Магия вспыхнула, как ответ на наше слияние — жаркая, почти ослепительная, разлилась по комнате, пронизала воздух, кожу, дыхание. Я чувствовала, как она проникает в него, наполняет, и он, сдавленно выдохнув моё имя, сжал меня сильнее, уткнувшись лицом в шею.
Наши тела дрогнули в один момент, дыхания спутались, стоны слились в едином порыве.

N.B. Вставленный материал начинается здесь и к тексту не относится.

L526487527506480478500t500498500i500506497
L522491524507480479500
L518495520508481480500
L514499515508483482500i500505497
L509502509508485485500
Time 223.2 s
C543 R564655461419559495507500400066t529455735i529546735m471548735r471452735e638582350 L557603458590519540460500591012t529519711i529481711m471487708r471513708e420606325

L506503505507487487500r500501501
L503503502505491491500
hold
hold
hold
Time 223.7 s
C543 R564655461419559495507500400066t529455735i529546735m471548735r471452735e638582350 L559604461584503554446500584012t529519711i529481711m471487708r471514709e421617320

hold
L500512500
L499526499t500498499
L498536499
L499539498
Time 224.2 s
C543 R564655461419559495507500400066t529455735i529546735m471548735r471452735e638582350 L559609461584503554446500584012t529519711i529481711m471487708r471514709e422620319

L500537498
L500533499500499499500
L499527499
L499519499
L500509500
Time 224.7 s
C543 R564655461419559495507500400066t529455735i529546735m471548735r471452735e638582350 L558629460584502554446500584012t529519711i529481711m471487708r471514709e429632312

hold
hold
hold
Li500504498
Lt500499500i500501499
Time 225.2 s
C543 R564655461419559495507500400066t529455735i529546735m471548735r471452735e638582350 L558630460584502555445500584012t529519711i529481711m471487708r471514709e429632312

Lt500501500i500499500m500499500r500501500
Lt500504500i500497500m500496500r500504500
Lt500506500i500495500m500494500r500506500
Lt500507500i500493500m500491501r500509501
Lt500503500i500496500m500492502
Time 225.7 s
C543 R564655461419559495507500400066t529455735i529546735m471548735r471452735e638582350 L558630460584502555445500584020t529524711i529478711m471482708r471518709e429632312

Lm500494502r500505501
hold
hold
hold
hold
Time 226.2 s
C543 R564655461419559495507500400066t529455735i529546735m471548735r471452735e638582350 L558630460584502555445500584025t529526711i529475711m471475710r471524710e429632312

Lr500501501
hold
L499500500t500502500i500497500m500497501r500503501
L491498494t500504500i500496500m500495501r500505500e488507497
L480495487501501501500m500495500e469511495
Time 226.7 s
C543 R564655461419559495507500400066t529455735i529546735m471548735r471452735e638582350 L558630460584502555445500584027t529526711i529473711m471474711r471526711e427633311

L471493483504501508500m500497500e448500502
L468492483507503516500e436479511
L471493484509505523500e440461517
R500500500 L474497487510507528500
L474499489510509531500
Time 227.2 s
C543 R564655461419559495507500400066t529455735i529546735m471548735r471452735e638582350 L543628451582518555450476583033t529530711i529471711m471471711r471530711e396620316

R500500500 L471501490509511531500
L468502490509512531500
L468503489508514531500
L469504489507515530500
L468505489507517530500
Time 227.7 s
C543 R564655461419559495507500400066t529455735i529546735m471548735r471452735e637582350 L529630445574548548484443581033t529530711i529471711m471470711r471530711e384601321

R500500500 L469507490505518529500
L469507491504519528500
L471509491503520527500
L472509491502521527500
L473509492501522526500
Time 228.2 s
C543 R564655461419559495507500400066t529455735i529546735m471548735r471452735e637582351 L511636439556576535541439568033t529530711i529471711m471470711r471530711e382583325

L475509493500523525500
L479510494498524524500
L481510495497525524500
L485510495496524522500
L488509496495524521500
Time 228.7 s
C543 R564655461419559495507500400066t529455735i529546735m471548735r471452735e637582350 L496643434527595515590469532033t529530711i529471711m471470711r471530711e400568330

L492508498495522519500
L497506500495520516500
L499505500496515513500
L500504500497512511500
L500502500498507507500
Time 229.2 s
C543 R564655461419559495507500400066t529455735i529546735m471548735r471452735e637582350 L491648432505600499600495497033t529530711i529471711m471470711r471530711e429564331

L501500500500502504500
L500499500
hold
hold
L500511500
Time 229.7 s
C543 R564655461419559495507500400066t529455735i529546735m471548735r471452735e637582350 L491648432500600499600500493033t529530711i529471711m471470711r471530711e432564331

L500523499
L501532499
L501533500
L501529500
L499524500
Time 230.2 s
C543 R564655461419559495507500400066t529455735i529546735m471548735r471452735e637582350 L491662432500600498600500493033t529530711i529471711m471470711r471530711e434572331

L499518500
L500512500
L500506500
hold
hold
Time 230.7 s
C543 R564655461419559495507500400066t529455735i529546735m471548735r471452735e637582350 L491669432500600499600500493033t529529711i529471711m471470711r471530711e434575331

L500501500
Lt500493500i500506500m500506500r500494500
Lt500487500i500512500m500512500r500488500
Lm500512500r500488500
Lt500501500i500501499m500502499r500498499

Он кончил, унося с собой и меня, глубоко, мощно, с жаром, от которого у меня перехватило горло.
Я обмякла, не в силах даже пошевелиться, упала ему на грудь, всё ещё не отпуская, всё ещё ощущая его внутри себя.
Он дышал тяжело, прижимая меня к себе. А я лежала, слушая стук его сердца и не желая никуда идти. Ни вставать, ни говорить.
Так хорошо. Так просто. Так… неправильно. Но слишком сладко, чтобы остановиться.
— Отнести вас в игровую? — шепчет он, всё ещё тяжело дыша, но уже с той самой — дерзкой, почти игривой — ноткой в голосе.
Я фыркаю прямо ему в шею и медленно, неохотно, сползаю с его колен. Ноги дрожат, платье сбилось, волосы… я только представила, как сейчас выгляжу — и сама едва не рассмеялась. Он смотрит на меня снизу вверх — всё ещё сидит, не шелохнувшись, — и в глазах у него довольство.
Он протягивает руку, медленно убирает выбившуюся прядь с моего лица, проводит пальцами по щеке… и, кажется, даже улыбается. Чуть-чуть, но довольно. Тепло.
И тут меня накрыло осознанием. Просто как волной. Из ниоткуда, но так остро и ярко, я чуть не расплакалась.
— Ты отвлекаешь меня, чтобы я забыла про Талмера? — вырвалось у меня тише, чем я ожидала, но вопрос повис в воздухе, тяжёлый, как удар.
Томрин словно застыл. Его лицо, только что тёплое, открытое, вдруг потеряло всякое выражение. Он смотрел на меня, будто не верил, что я это сказала. Но ничего не ответил. Ни слова. Ни движения. Ни оправданий.
Молчание обожгло сильнее любого признания.
Я сжала губы. В груди всё сжалось, будто меня предали — снова, только иначе. Я шагнула назад, отвела взгляд и, не говоря ни слова, развернулась.
Спина вспыхивала от ощущения, что он смотрит мне вслед. Но я не остановилась.
Просто пошла прочь, с каждым шагом чувствуя, как внутри поднимается неприятный холод — колкий, острый. Дошла до спальни, захлопнула за собой дверь, облокотилась на неё и зажмурилась.
— И как это называется, Таша?! — голос прозвучал, как удар хлыста. — У тебя по дому ходит немеченный циск!
Я вздрогнула и обернулась.
— Мама?! — выдохнула, не веря глазам.